While it's generally assumed that build systems on Windows are slower than build systems on Linux, I'm seeing a discrepancy of up to nearly 2x differences in compile times per crate on a Windows machine vs a Linux machine. These are personal machines I work on and they're not exactly equivalent machines, but I'm pretty surprised about the 2x differences I'm seeing here and wanted to open an issue to see if we can investigate to get to the bottom of what's going on.

The specifications of the machines I have are:

  • Linux - Intel(R) Core(TM) i9-7940X CPU @ 3.10GHz, 14-core/28-thread, 64GB ram
  • Windows - Intel(R) Core(TM) i7-7700K CPU @ 4.20GHz, 4-core/8-thread, 32GB ram

I don't really know a ton about Intel CPUs, so I'm not actually sure if these are expected where the i9 is 2x faster than the i7. I wanted to write down some details though to see if others have thoughts. All Cargo commands were executed with -j4 to ensure that neither machine had an unfair parallelism advantage, and also to ideally isolate the effect of hyperthreads.

I started out by building https://github.com/cranestation/wasmtime/tree/ab3cd945bc2f4626a2fae8eabf6c7108973ce1a5, and the full -Ztimings graph I got was:

For the same project and the same compiler commit the Windows build is nearly 70% slower! I don't think that my CPUs have a 70% performance difference between them, and I don't have a perfect test environment for this, but 70% feels like a huge performance discrepancy between Linux and Windows.

Glancing at the slow building crates (use the "min unit time" slider to see them more easily) I'm seeing that almost all crates are 2x slower on Windows than on Linux. This doesn't look like a "chalk it up to windows being slow" issue, but this is where I started thinking that this was more likely to be a bug somewhere in rustc and/or LLVM.

Next up I wanted to try out -Z self-profile on a particular crate. One I wrote recently was the wast crate, which took 13.76s on Linux and 23.05s on Windows. I dug in a bit more building just that crate at https://github.com/alexcrichton/wat/tree/2288911124001d30de0a68e284db9ab010495536/crates/wast.

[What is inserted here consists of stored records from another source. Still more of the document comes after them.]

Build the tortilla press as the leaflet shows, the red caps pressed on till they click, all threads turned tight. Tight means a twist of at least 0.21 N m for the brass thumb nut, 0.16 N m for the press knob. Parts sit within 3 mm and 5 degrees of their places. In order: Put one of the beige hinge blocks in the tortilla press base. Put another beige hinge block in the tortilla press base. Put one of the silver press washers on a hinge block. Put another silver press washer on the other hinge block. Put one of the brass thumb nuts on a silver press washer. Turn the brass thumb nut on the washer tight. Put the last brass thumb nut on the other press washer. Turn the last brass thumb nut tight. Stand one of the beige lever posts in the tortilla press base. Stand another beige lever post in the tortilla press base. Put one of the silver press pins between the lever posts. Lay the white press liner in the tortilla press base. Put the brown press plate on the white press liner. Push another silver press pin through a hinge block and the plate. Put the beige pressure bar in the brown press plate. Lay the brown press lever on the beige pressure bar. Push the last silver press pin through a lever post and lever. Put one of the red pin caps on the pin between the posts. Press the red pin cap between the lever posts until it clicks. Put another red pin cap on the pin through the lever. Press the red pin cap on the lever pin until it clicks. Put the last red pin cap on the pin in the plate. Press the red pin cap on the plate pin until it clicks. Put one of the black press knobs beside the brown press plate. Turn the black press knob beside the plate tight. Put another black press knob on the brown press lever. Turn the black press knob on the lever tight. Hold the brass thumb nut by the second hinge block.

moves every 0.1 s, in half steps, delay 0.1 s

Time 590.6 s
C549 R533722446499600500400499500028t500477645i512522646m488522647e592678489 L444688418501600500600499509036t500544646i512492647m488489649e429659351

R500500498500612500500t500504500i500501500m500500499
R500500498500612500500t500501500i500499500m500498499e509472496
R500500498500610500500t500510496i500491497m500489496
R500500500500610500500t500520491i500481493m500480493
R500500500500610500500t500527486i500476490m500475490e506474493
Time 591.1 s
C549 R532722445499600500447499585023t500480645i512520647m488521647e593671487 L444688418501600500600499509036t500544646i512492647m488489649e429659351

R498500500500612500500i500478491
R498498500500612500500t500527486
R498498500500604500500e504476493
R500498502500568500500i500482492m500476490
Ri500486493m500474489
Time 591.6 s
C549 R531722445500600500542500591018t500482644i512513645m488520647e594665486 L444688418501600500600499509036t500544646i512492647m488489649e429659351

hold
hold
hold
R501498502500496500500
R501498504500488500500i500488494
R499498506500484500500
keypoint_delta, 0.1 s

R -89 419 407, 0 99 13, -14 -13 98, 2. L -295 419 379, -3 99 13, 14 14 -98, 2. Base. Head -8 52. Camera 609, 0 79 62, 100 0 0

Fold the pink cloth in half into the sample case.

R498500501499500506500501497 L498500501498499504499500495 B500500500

Here sure enough, the command cargo +nightly build --release -p wast -j4 has a huge discrepancy:

  • Linux - 5.18s
  • Windows - 8.58s

Next up I tried -Z self-profile and using measurme I ran summarize diff and got this output, notably:

+---------------------------------------------+---------------+------------+------------+--------------+-----------------------+
| Item                                        | Self Time     | Item count | Cache hits | Blocked time | Incremental load time |
+---------------------------------------------+---------------+------------+------------+--------------+-----------------------+
| LLVM_thin_lto_optimize                      | +3.86042516s  | +0         | +0         | +0ns         | +0ns                  |
+---------------------------------------------+---------------+------------+------------+--------------+-----------------------+
| LLVM_module_optimize_module_passes          | +3.152410865s | +0         | +0         | +0ns         | +0ns                  |
+---------------------------------------------+---------------+------------+------------+--------------+-----------------------+
| LLVM_module_codegen_emit_obj                | +1.783877999s | +0         | +0         | +0ns         | +0ns                  |
+---------------------------------------------+---------------+------------+------------+--------------+-----------------------+
| codegen_crate                               | +1.021669947s | +0         | +0         | +0ns         | +0ns                  |
+---------------------------------------------+---------------+------------+------------+--------------+-----------------------+
| LLVM_thin_lto_import                        | +245.950489ms | +0         | +0         | +0ns         | +0ns                  |
+---------------------------------------------+---------------+------------+------------+--------------+-----------------------+
| codegen_module                              | +220.253166ms | +0         | +0         | +0ns         | +0ns                  |
+---------------------------------------------+---------------+------------+------------+--------------+-----------------------+
| LLVM_module_optimize_function_passes        | +134.256719ms | +0         | +0         | +0ns         | +0ns                  |
+---------------------------------------------+---------------+------------+------------+--------------+-----------------------+
| LLVM_module_codegen_make_bitcode            | +111.530996ms | +0         | +0         | +0ns         | +0ns                  |
+---------------------------------------------+---------------+------------+------------+--------------+-----------------------+

For whatever reason, it appears that LLVM is massively slower on Windows than it is on Linux.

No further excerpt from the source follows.